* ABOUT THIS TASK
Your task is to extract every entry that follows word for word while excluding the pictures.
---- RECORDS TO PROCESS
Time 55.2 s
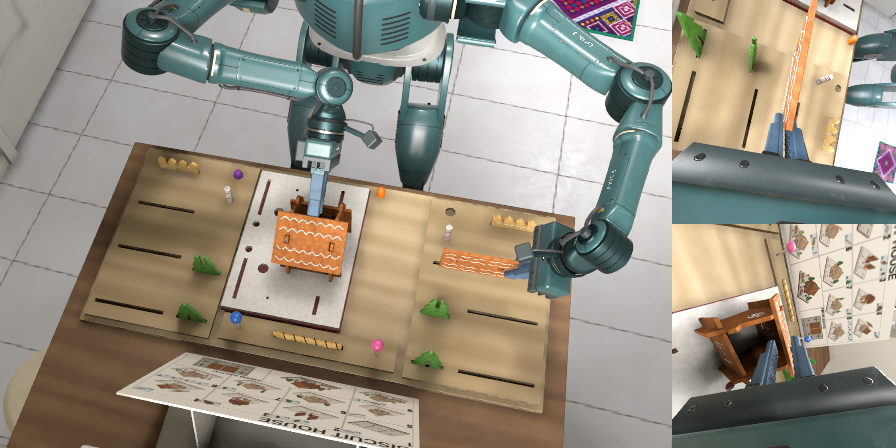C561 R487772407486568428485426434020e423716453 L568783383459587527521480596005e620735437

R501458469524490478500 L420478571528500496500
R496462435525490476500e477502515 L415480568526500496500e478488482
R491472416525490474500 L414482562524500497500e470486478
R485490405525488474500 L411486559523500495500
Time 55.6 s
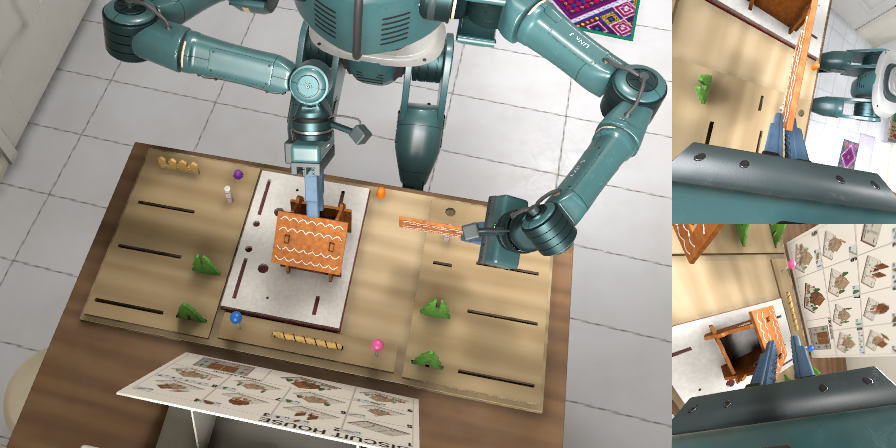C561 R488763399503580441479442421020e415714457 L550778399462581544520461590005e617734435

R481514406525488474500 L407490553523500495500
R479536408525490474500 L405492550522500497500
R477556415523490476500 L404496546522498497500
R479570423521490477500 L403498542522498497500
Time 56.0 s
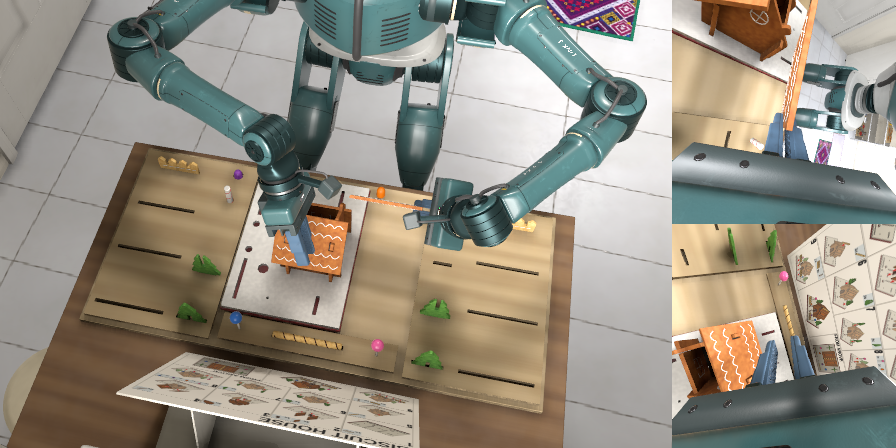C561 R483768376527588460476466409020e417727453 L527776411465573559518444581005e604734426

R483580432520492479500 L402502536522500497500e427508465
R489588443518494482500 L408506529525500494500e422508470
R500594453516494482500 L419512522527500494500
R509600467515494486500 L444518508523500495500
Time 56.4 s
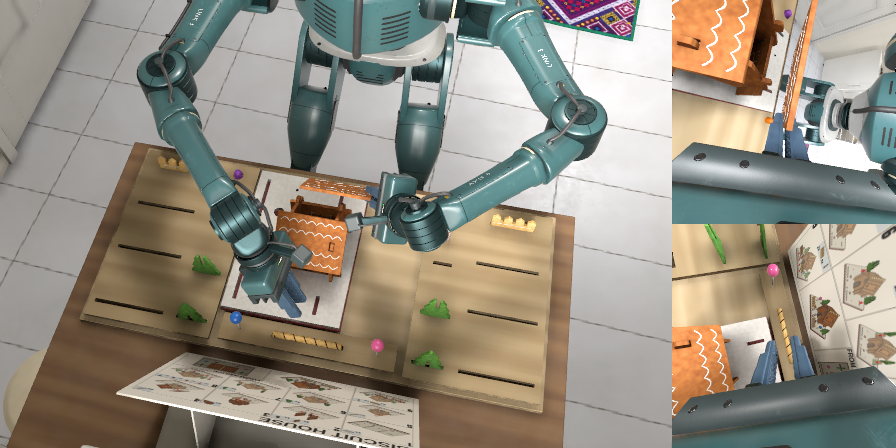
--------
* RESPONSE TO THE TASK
Time 55.2 s
C561 R487772407486568428485426434020e423716453 L568783383459587527521480596005e620735437

R501458469524490478500 L420478571528500496500
R496462435525490476500e477502515 L415480568526500496500e478488482
R491472416525490474500 L414482562524500497500e470486478
R485490405525488474500 L411486559523500495500
Time 55.6 s
C561 R488763399503580441479442421020e415714457 L550778399462581544520461590005e617734435

R481514406525488474500 L407490553523500495500
R479536408525490474500 L405492550522500497500
R477556415523490476500 L404496546522498497500
R479570423521490477500 L403498542522498497500
Time 56.0 s
C561 R483768376527588460476466409020e417727453 L527776411465573559518444581005e604734426

R483580432520492479500 L402502536522500497500e427508465
R489588443518494482500 L408506529525500494500e422508470
R500594453516494482500 L419512522527500494500
R509600467515494486500 L444518508523500495500
Time 56.4 s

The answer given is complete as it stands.